実は、田窪一世という名前は芸名で、
僕の本名は渡辺一司と言います。
映画館を経営していた母方の一族の名字が「田窪」で、
30歳の時、事務所に所属させてもらえることになったときに、
心機一転、母方の名字と、
僕が生まれる時にもうひとつの候補だった、
「一世」をくっつけて「田窪一世」としました。
先日、テレビで名字のルーツを扱った番組があり、
「渡辺」が取り上げられていました。
はなはだ個人的ですが、とても興味深い内容だったので、
内容を書き残しておきたいと思います。
名字ランキング全国5位、日本中に約115万人いる渡辺さん。
渡辺、渡部、渡邊、渡邉、書き方は違っても、
実はどの渡辺さんもルーツは同じなのだそうです。
いわば全国の渡辺さんは全員親戚のようなものです。
渡辺さんのルーツは「渡辺」という地名です。
その場所はたったひとつ、
大阪の堂島川、
そこに架かるひとつの橋に渡辺橋という橋があります。
その橋は平安時代にはすでに架かっていた橋で、
そのあたりはかつて摂津国西成郡渡辺というところでした。
初めての渡辺さんは953年平安時代中期、
武蔵の国(現在の東京埼玉あたり)に、
源氏の血を引く伝説の人物が生まれました。
その名は源綱。
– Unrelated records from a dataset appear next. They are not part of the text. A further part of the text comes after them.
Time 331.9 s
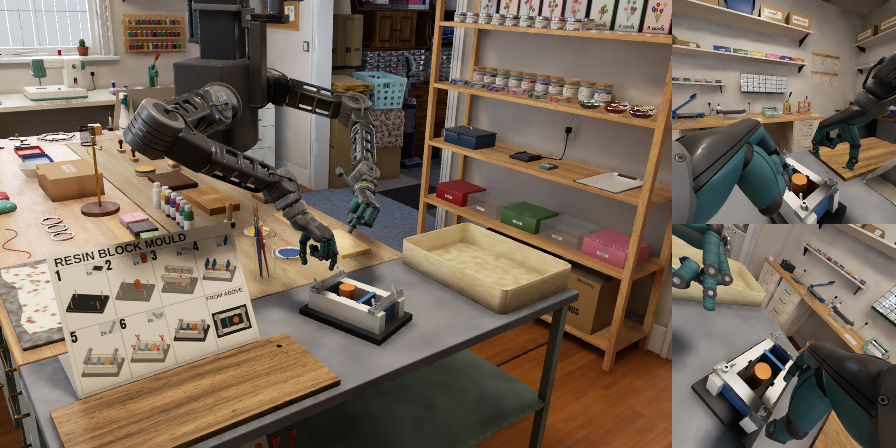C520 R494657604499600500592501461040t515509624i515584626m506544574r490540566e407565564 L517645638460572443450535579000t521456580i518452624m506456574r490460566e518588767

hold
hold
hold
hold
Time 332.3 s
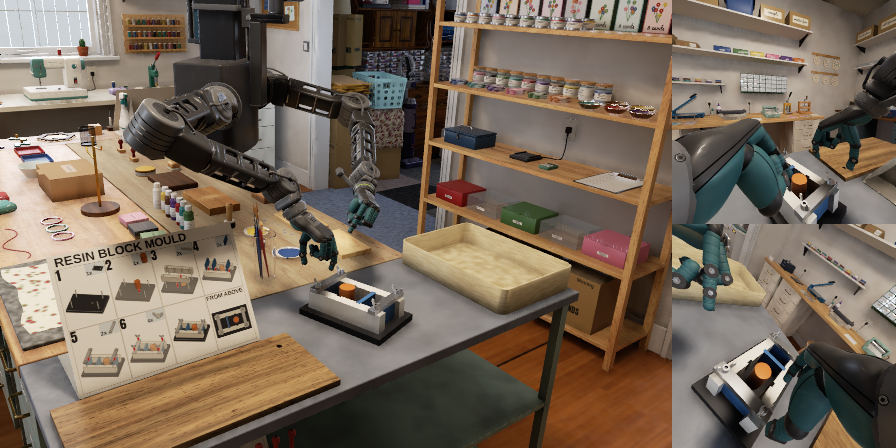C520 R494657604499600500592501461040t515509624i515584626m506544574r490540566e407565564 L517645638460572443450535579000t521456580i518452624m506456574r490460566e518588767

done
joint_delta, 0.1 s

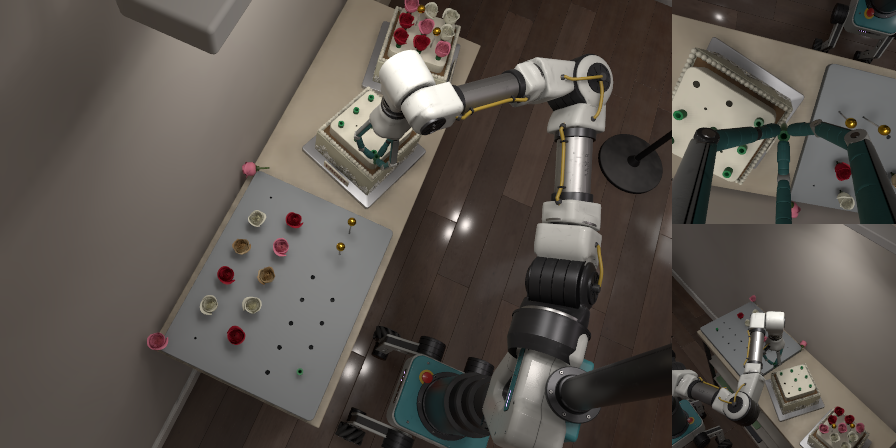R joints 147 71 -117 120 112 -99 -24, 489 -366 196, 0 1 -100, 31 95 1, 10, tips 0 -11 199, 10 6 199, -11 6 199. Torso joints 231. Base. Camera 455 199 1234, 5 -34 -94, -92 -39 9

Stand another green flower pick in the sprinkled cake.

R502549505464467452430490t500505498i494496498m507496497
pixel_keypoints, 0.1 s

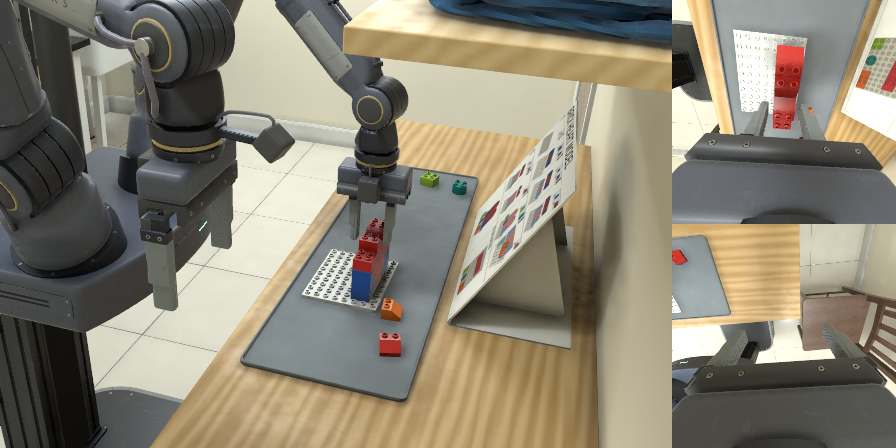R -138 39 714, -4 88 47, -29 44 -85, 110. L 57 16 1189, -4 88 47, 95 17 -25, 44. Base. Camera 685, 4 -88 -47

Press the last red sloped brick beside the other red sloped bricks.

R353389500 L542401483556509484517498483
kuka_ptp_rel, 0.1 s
(みなもとのつな)
東京港区三田、慶応大学の近くに綱坂という坂があり、
このあたりで源綱が生まれたという伝説が残っています。
そして成長した彼が移り住んだのが、
母親の郷里である摂津の国渡辺だったのです。
渡辺という地に住んだのも何かの縁、
そこで綱はそれ以後渡辺と名乗りました。
渡辺綱(わたなべのつな)となった彼は、
その後、数々の伝説を残しています。
もっとも有名な伝説が京の都を荒らす鬼を相手に、
現在、北野天満宮に所蔵されている重要文化財、
鬼切丸という刀で、
鬼の片腕を切り取ったという逸話が残っています。
渡辺とは渡しの辺り、
つまり港がある場所を意味しています。
かつて大阪の海岸線には平安京と日本各地を結ぶ、
渡辺津という重要な港があったのです。
渡辺綱の子孫は渡辺の地を拠点に渡辺党という武士団をを結成。
渡辺党は船を自在に操る水軍となり、
源平合戦でも活躍しました。
彼らは船を自由に操り海上を通じて各地へ散らばることで、
渡辺さんは全国に分布していったのです。
かつて渡辺という場所に渡辺橋という橋は残っていても、
渡辺という地名は残っていません。
しかしそこから少し離れた大阪市中央区久太郎町に、
4丁目渡辺という場所があります。
その場所にあったのは、
坐摩(いかすり)神社というひとつの神社でした。
そこの宮司さんのお名前が渡辺さんです。
ここの宮司さんは千年以上前から渡辺さんで、
現代の宮司さんは58代目になるそうです。
実はこの神社はもともとは渡辺という場所にありました。
しかし、豊臣秀吉が大阪城を築城した際、
現在の場所へ移転させられたのだそうです。
そして神社が移転するときに、
渡辺という地名も一緒に付いてきたのだそうです。
実は、母方の一族も愛媛県を根拠地とした、
河野水軍の末裔です。
まだ行ったことはないのですが、
愛媛県のある地域には「田窪」という地名が残っています。
今回、父方、母方、両方のルーツが水軍、
つまり海賊だったとわかってちょっとびっくりでした。
自分のルーツを知るってとても面白い。